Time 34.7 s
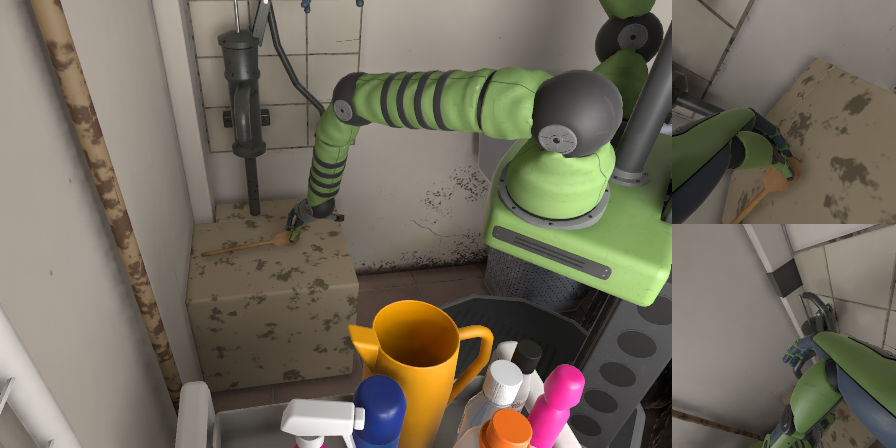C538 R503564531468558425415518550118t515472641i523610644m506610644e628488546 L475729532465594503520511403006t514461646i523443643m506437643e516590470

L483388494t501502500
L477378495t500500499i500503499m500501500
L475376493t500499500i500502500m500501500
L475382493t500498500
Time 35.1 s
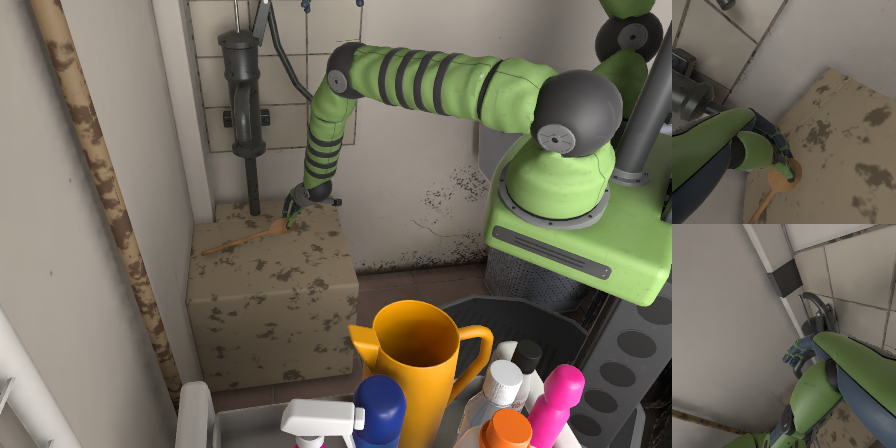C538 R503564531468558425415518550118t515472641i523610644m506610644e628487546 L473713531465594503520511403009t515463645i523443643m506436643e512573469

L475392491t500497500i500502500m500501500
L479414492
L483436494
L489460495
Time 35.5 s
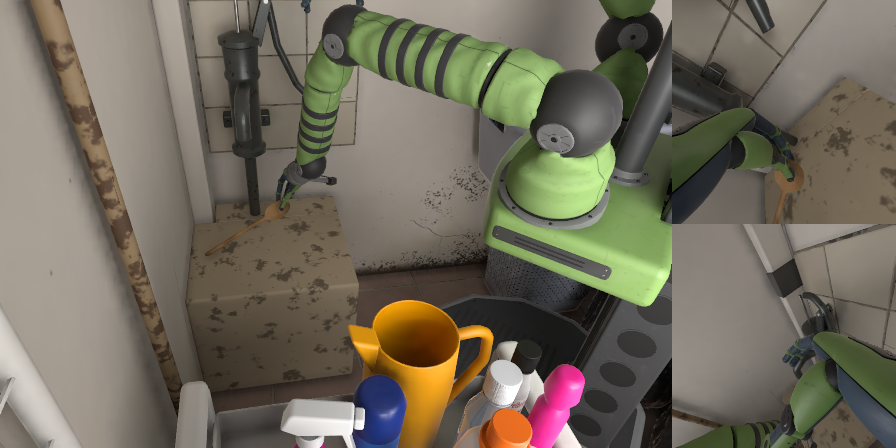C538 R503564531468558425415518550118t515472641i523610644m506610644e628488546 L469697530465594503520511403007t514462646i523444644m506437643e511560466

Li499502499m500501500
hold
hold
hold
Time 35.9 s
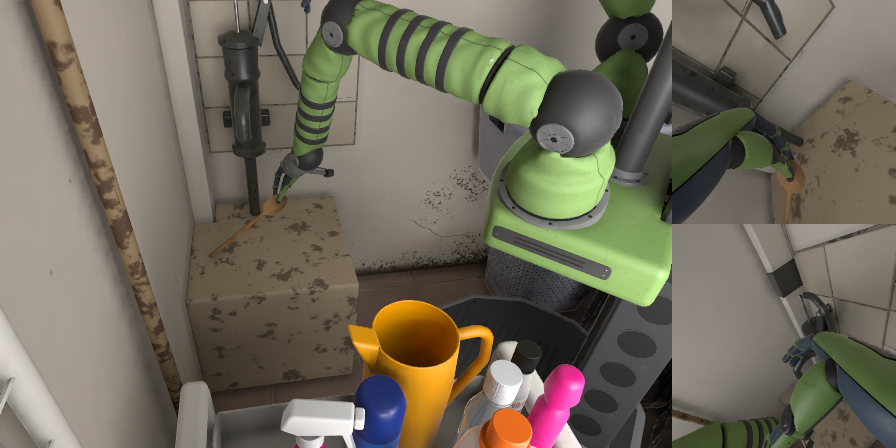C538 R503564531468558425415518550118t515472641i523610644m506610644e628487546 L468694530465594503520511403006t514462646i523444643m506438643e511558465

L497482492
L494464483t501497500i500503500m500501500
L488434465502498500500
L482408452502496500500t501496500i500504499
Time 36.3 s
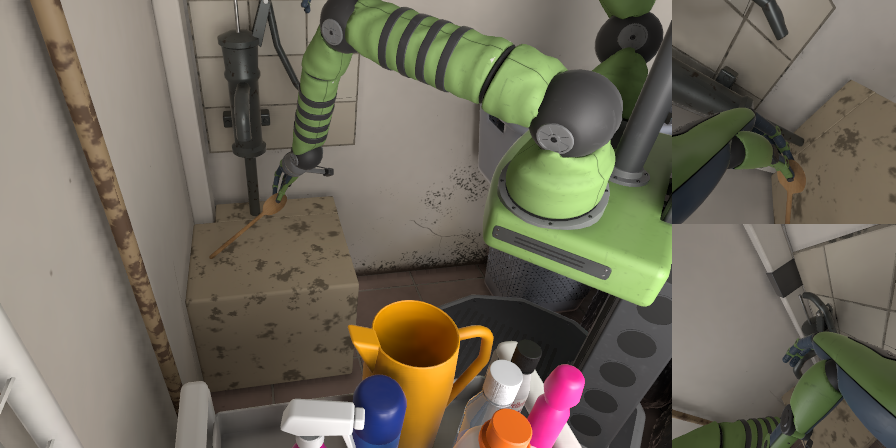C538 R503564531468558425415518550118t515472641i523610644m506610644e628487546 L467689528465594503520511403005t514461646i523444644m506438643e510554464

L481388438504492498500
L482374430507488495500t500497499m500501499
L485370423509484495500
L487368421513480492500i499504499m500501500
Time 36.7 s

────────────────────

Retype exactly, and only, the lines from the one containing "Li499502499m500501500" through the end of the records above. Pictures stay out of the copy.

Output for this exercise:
Li499502499m500501500
hold
hold
hold
Time 35.9 s
C538 R503564531468558425415518550118t515472641i523610644m506610644e628487546 L468694530465594503520511403006t514462646i523444643m506438643e511558465

L497482492
L494464483t501497500i500503500m500501500
L488434465502498500500
L482408452502496500500t501496500i500504499
Time 36.3 s
C538 R503564531468558425415518550118t515472641i523610644m506610644e628487546 L467689528465594503520511403005t514461646i523444644m506438643e510554464

L481388438504492498500
L482374430507488495500t500497499m500501499
L485370423509484495500
L487368421513480492500i499504499m500501500
Time 36.7 s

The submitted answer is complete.